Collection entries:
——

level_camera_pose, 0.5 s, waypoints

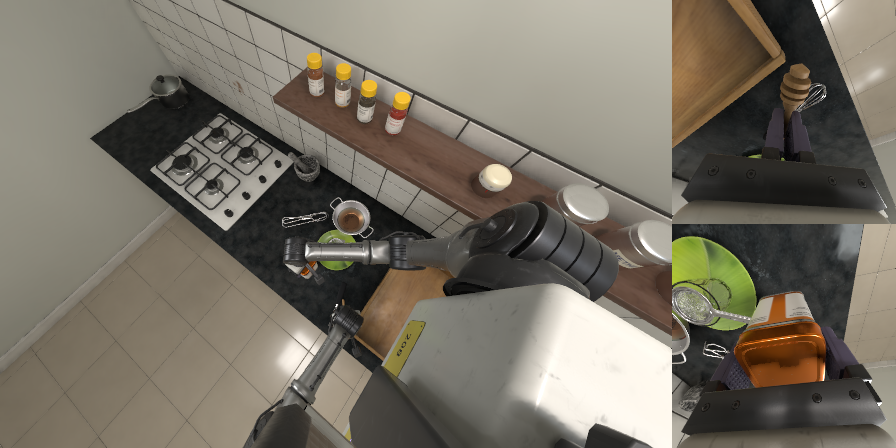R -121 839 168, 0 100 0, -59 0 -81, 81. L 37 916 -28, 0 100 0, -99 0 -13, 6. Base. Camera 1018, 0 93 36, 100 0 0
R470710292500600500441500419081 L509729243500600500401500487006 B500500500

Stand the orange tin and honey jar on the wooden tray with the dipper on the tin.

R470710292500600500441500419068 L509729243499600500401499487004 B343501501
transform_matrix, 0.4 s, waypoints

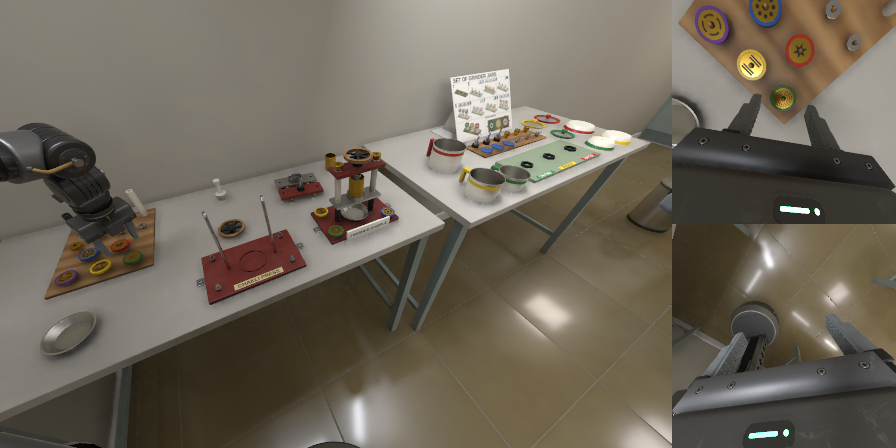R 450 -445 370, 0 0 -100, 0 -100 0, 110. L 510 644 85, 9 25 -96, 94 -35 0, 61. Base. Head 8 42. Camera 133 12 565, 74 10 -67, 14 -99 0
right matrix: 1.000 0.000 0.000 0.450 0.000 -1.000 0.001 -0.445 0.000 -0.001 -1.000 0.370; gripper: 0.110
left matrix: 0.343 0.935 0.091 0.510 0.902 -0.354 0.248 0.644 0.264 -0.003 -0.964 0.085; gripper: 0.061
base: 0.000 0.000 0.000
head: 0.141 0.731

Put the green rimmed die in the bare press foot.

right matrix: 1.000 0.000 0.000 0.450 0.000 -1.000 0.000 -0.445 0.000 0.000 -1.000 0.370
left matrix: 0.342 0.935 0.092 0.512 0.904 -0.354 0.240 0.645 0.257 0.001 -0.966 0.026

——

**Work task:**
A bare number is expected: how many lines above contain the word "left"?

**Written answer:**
2